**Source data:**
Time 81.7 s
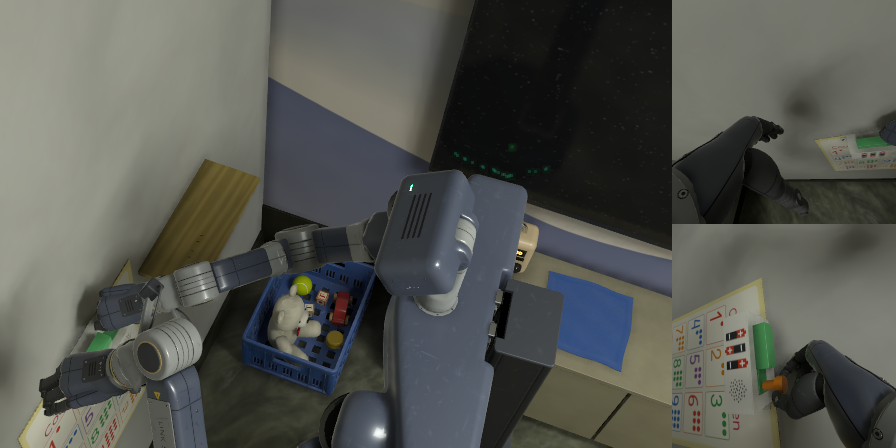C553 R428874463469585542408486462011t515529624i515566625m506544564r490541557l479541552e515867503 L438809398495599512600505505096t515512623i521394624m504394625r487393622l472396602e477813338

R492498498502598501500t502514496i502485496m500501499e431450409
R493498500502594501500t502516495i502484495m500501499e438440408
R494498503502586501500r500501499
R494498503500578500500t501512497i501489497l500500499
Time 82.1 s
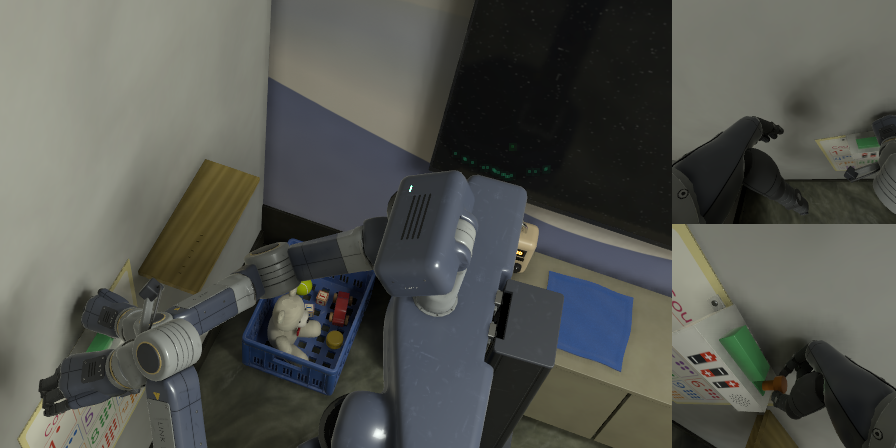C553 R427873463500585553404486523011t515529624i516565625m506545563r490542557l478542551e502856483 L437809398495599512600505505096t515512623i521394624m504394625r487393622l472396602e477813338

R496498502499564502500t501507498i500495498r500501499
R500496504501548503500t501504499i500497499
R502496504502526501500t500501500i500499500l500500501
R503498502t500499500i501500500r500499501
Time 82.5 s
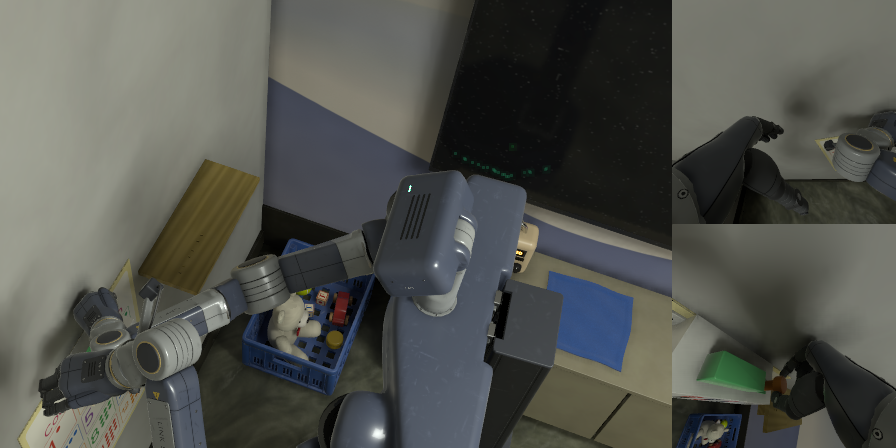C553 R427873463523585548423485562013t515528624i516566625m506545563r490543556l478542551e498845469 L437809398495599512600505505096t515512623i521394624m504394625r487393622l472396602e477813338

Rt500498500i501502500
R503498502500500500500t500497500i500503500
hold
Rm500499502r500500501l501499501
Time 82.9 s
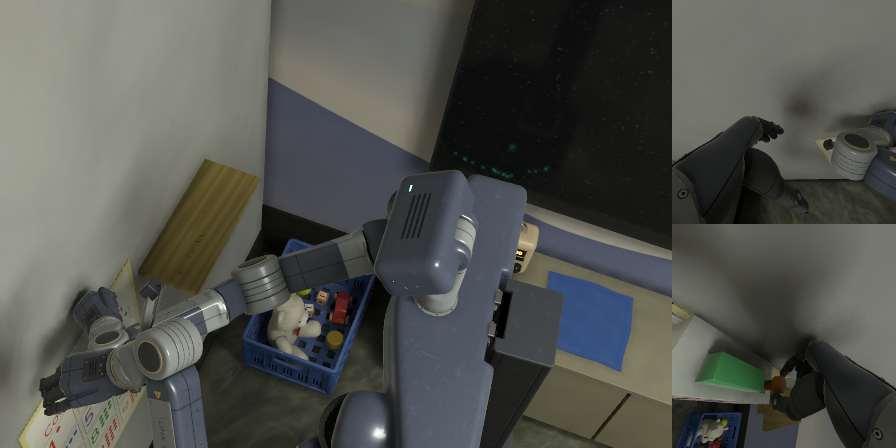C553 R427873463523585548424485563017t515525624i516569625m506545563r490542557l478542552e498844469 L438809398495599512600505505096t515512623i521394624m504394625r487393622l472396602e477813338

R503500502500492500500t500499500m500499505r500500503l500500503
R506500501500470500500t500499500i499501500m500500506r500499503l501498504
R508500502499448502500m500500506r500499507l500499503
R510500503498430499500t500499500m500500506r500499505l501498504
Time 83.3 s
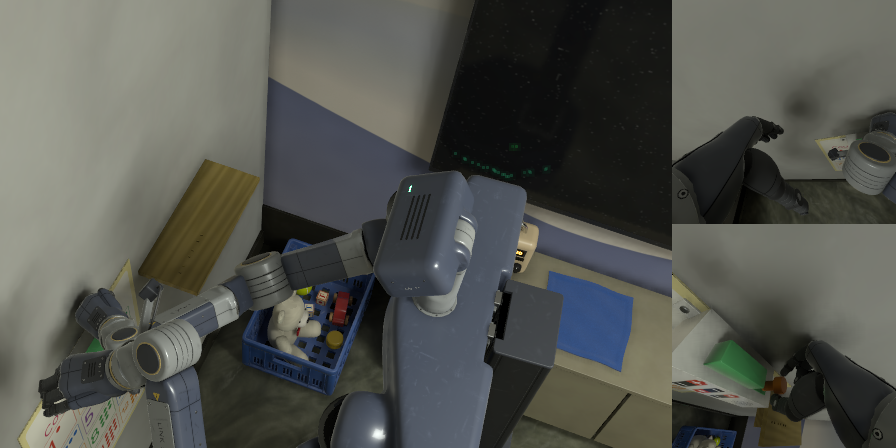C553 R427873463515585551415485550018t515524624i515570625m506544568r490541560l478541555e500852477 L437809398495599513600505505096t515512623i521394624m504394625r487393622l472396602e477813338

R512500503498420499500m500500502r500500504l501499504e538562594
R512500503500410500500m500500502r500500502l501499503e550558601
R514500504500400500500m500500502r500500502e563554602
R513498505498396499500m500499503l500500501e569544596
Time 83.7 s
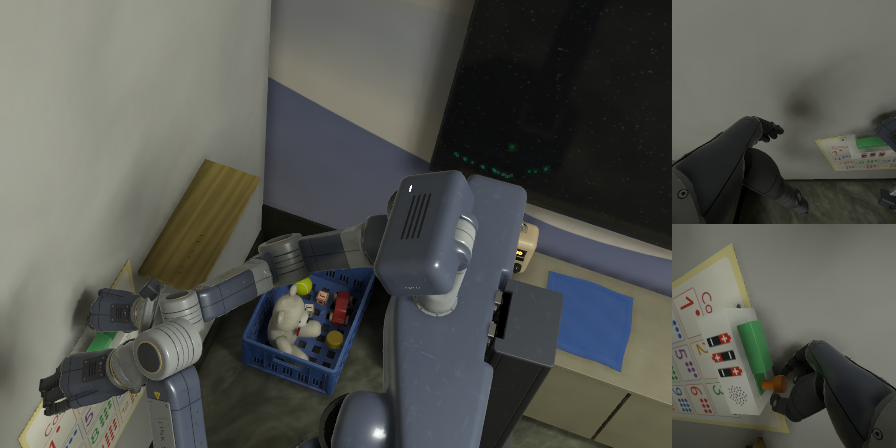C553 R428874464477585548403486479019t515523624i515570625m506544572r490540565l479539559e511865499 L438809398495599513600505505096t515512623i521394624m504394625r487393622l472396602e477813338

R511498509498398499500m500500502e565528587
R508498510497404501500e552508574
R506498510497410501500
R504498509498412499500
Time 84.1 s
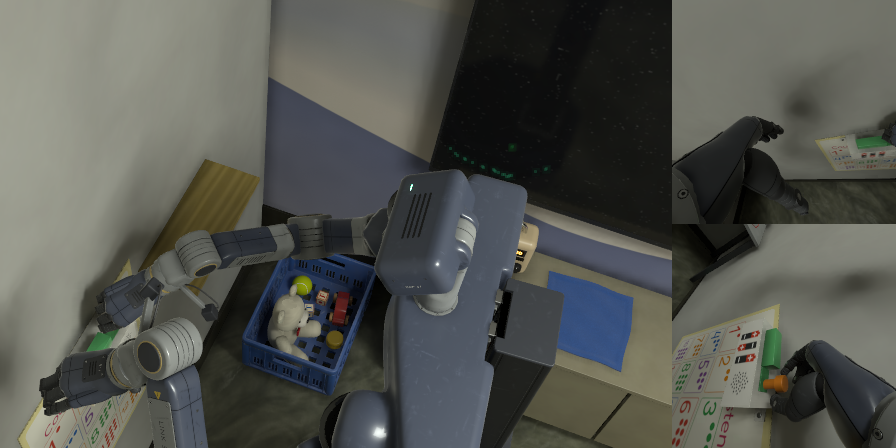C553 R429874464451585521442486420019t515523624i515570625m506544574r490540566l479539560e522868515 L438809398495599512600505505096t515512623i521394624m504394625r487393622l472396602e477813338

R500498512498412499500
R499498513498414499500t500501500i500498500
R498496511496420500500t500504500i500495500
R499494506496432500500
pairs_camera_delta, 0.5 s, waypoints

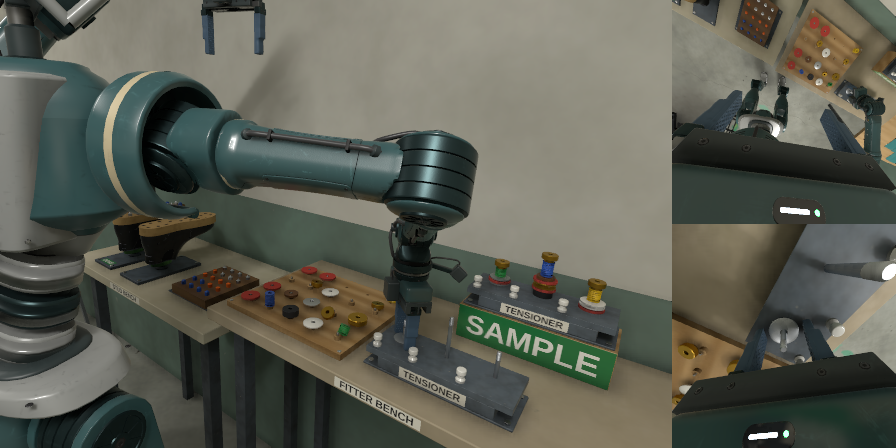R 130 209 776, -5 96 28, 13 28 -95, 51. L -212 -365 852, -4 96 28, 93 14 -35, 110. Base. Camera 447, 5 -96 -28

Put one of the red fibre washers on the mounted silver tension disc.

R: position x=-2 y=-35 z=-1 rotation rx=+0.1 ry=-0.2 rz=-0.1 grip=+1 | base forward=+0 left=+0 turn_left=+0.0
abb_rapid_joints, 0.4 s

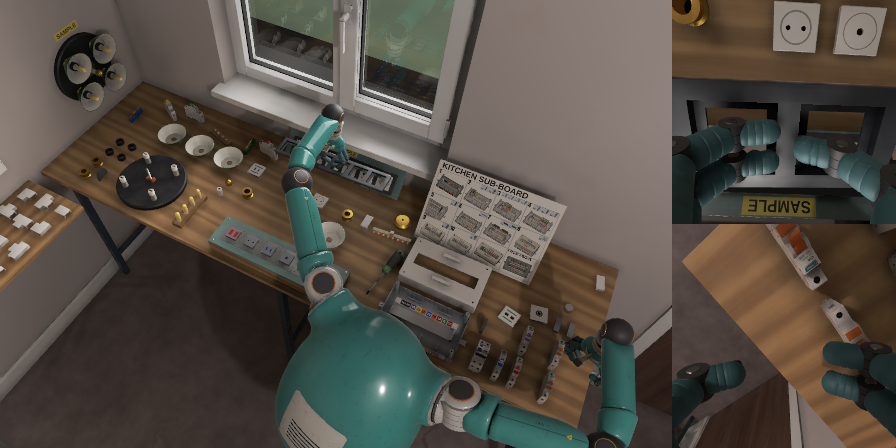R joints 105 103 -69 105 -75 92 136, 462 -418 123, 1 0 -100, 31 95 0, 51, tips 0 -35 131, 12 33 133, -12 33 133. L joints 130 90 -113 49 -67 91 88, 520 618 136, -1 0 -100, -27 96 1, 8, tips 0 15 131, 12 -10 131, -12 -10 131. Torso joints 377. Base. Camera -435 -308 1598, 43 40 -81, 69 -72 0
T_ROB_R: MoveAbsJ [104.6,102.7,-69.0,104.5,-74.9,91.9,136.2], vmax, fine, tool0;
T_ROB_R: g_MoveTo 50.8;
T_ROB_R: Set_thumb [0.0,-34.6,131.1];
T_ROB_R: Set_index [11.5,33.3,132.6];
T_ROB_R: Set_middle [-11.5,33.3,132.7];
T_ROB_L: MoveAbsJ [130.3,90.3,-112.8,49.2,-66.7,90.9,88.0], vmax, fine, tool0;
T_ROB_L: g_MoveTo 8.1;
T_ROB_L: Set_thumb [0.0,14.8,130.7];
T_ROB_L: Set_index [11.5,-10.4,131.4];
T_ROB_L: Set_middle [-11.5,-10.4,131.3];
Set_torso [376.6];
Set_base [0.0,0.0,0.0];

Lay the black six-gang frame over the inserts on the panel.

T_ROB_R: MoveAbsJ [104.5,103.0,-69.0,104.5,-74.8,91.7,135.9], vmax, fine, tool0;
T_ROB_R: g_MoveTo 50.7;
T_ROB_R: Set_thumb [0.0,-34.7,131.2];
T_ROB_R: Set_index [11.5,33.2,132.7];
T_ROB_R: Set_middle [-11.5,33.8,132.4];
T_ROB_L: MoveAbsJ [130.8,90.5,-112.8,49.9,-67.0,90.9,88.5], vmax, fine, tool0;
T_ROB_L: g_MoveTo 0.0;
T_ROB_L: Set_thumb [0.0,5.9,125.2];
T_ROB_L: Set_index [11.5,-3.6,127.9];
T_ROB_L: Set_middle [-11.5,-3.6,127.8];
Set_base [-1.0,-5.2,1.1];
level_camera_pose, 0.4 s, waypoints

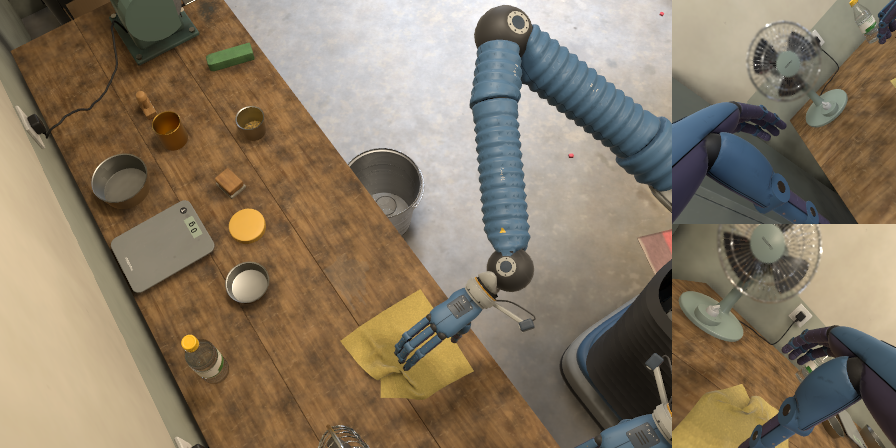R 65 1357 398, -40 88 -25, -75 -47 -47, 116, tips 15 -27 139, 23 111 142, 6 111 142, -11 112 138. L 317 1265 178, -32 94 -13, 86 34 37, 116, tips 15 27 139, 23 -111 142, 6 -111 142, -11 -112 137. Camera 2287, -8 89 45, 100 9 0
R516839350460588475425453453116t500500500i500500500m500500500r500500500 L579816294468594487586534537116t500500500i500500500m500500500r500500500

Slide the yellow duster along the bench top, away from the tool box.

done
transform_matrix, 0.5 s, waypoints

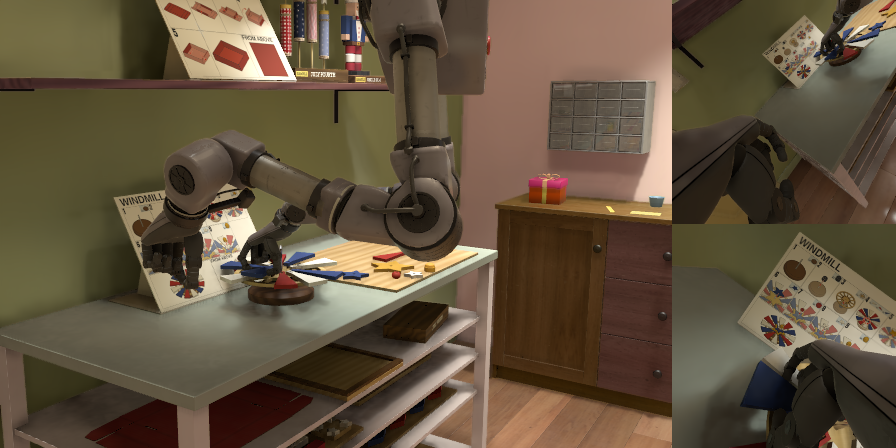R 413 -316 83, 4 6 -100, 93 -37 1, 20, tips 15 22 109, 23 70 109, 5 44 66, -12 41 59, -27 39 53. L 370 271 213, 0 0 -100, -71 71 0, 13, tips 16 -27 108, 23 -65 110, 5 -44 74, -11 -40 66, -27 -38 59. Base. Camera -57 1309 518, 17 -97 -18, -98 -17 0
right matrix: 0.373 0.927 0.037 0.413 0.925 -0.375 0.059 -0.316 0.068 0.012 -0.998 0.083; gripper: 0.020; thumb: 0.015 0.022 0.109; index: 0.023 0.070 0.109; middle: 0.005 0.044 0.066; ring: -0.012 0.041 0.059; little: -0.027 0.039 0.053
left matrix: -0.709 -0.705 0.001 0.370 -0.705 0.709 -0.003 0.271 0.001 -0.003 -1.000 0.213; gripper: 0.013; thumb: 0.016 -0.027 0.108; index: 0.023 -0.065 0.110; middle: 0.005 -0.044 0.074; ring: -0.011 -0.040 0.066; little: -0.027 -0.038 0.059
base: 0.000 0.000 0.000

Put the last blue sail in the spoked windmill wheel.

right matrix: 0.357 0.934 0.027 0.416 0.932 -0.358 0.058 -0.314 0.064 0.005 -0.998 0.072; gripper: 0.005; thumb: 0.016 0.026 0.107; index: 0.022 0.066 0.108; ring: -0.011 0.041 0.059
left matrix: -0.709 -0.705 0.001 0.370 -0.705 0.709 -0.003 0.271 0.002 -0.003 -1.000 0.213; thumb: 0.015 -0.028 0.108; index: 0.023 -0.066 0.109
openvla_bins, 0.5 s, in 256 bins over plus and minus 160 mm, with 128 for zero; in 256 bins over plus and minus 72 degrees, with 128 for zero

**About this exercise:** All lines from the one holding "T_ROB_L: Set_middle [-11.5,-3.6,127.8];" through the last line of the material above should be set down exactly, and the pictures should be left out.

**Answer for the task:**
T_ROB_L: Set_middle [-11.5,-3.6,127.8];
Set_base [-1.0,-5.2,1.1];
level_camera_pose, 0.4 s, waypoints

R 65 1357 398, -40 88 -25, -75 -47 -47, 116, tips 15 -27 139, 23 111 142, 6 111 142, -11 112 138. L 317 1265 178, -32 94 -13, 86 34 37, 116, tips 15 27 139, 23 -111 142, 6 -111 142, -11 -112 137. Camera 2287, -8 89 45, 100 9 0
R516839350460588475425453453116t500500500i500500500m500500500r500500500 L579816294468594487586534537116t500500500i500500500m500500500r500500500

Slide the yellow duster along the bench top, away from the tool box.

done
transform_matrix, 0.5 s, waypoints

R 413 -316 83, 4 6 -100, 93 -37 1, 20, tips 15 22 109, 23 70 109, 5 44 66, -12 41 59, -27 39 53. L 370 271 213, 0 0 -100, -71 71 0, 13, tips 16 -27 108, 23 -65 110, 5 -44 74, -11 -40 66, -27 -38 59. Base. Camera -57 1309 518, 17 -97 -18, -98 -17 0
right matrix: 0.373 0.927 0.037 0.413 0.925 -0.375 0.059 -0.316 0.068 0.012 -0.998 0.083; gripper: 0.020; thumb: 0.015 0.022 0.109; index: 0.023 0.070 0.109; middle: 0.005 0.044 0.066; ring: -0.012 0.041 0.059; little: -0.027 0.039 0.053
left matrix: -0.709 -0.705 0.001 0.370 -0.705 0.709 -0.003 0.271 0.001 -0.003 -1.000 0.213; gripper: 0.013; thumb: 0.016 -0.027 0.108; index: 0.023 -0.065 0.110; middle: 0.005 -0.044 0.074; ring: -0.011 -0.040 0.066; little: -0.027 -0.038 0.059
base: 0.000 0.000 0.000

Put the last blue sail in the spoked windmill wheel.

right matrix: 0.357 0.934 0.027 0.416 0.932 -0.358 0.058 -0.314 0.064 0.005 -0.998 0.072; gripper: 0.005; thumb: 0.016 0.026 0.107; index: 0.022 0.066 0.108; ring: -0.011 0.041 0.059
left matrix: -0.709 -0.705 0.001 0.370 -0.705 0.709 -0.003 0.271 0.002 -0.003 -1.000 0.213; thumb: 0.015 -0.028 0.108; index: 0.023 -0.066 0.109
openvla_bins, 0.5 s, in 256 bins over plus and minus 160 mm, with 128 for zero; in 256 bins over plus and minus 72 degrees, with 128 for zero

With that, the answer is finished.